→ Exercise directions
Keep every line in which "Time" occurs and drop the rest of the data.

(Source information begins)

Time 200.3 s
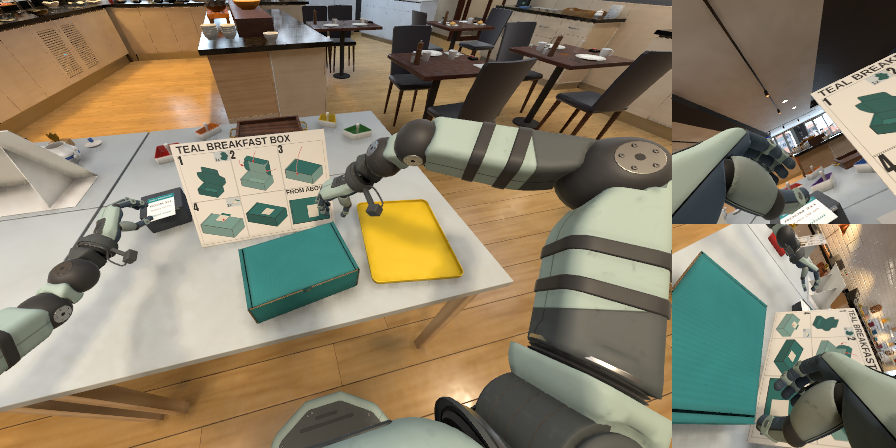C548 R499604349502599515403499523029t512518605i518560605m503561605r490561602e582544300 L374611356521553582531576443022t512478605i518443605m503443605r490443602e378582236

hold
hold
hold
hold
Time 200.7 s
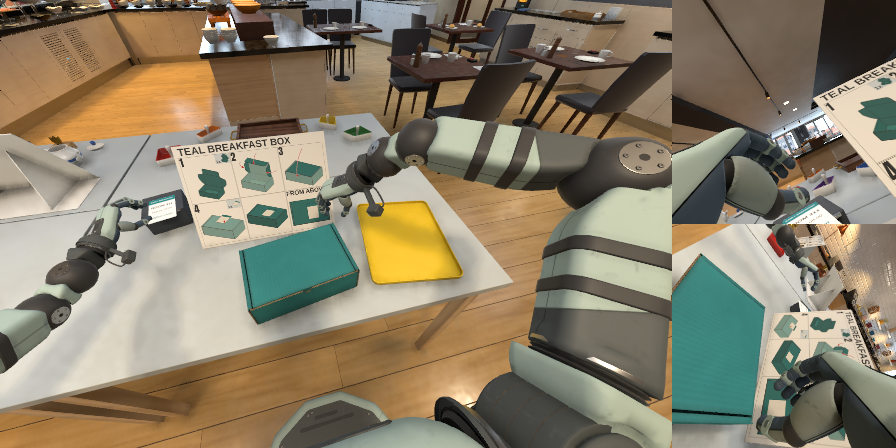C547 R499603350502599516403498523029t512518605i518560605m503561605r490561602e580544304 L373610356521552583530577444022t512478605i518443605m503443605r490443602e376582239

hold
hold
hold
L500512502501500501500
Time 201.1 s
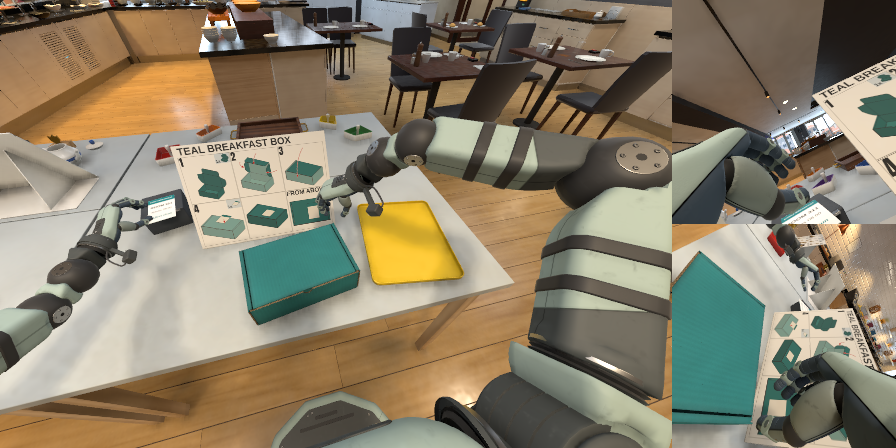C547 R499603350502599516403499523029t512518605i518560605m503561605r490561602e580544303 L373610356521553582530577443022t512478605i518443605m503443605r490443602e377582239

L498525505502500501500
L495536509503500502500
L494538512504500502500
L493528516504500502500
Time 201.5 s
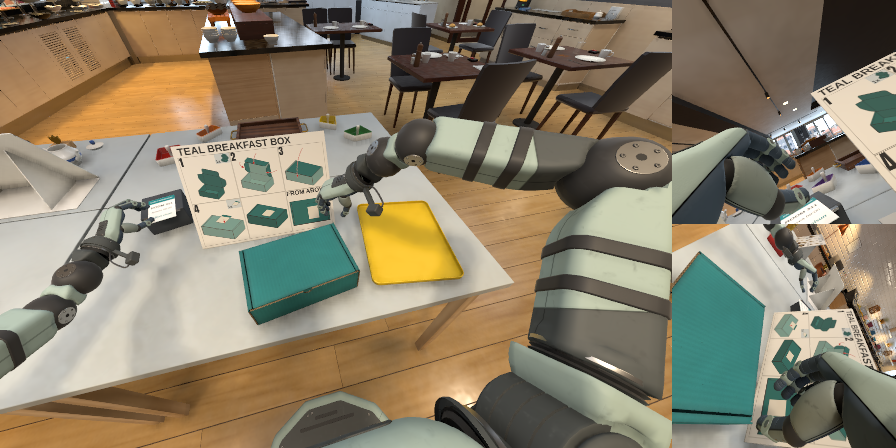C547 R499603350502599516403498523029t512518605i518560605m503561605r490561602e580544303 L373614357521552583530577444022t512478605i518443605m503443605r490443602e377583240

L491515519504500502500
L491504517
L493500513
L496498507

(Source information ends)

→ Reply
Time 200.3 s
Time 200.7 s
Time 201.1 s
Time 201.5 s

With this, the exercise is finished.